UN TRASPLANTE, DOS HERMANAS Y UN ACTO DE AMOR QUE DESAFÍA TODA LIMITACIÓN

Hay decisiones que no se explican con lógica, sino con amor. Y esta es una de ellas.

María Belén Marín, de 22 años, volvió a nacer gracias al gesto profundamente humano de su hermana mayor, Lorena Marín, de 32, quien no dudó en convertirse en donante viva para regalarle lo más valioso: una nueva oportunidad de vida.

La joven, oriunda de Caaguazú, enfrentaba una dura batalla contra el lupus eritematoso sistémico con nefritis lúpica y enfermedad renal crónica. Durante casi dos años, su rutina dependió de la hemodiálisis, un tratamiento que la mantenía con vida, pero que también le imponía un desgaste físico y emocional constante. Cada sesión implicaba largos viajes de casi 200 kilómetros hasta Limpio, en una espera silenciosa por un trasplante que parecía lejano.

En medio de esa incertidumbre, la esperanza llegó desde el vínculo más fuerte: su familia.

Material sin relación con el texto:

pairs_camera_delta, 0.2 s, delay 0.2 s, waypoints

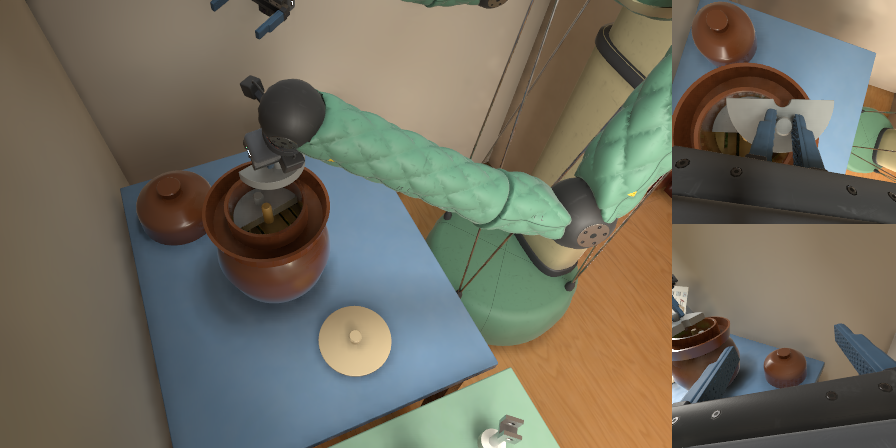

Su hermana mayor tomó una decisión que cambió por completo el rumbo de ambas vidas: donar uno de sus riñones.

El trasplante se realizó el 26 de junio en el Hospital de Clínicas de la Facultad de Ciencias Médicas de la Universidad Nacional de Asunción (FCM-UNA), convirtiéndose en el trasplante renal adulto número 206 con donante vivo en este centro de referencia nacional.

El procedimiento movilizó a un equipo multidisciplinario altamente especializado, integrado por profesionales de nefrología, urología, cirugía vascular, anestesiología, enfermería y otras áreas, que trabajaron de manera coordinada para hacer posible una intervención compleja y de alto impacto humano.

Hoy, María Belén deja atrás la dependencia de la hemodiálisis y comienza una nueva etapa, enfocada en su recuperación y en su sueño de convertirse en profesional de enfermería, el mismo camino que alguna vez la motivó a seguir luchando.

Desde el equipo médico, se destacó la importancia de la donación de órganos como un acto de generosidad extrema que salva vidas. “Los órganos no van al cielo, pero pueden quedarse aquí para regalar vida, esperanza y la posibilidad de cumplir sueños”, fue el mensaje que resonó tras el procedimiento.

Esta historia no solo habla de un trasplante exitoso. Habla de una hermana que eligió amar hasta el punto de dar una parte de sí misma. Y de otra que, gracias a ese amor, vuelve a tener futuro.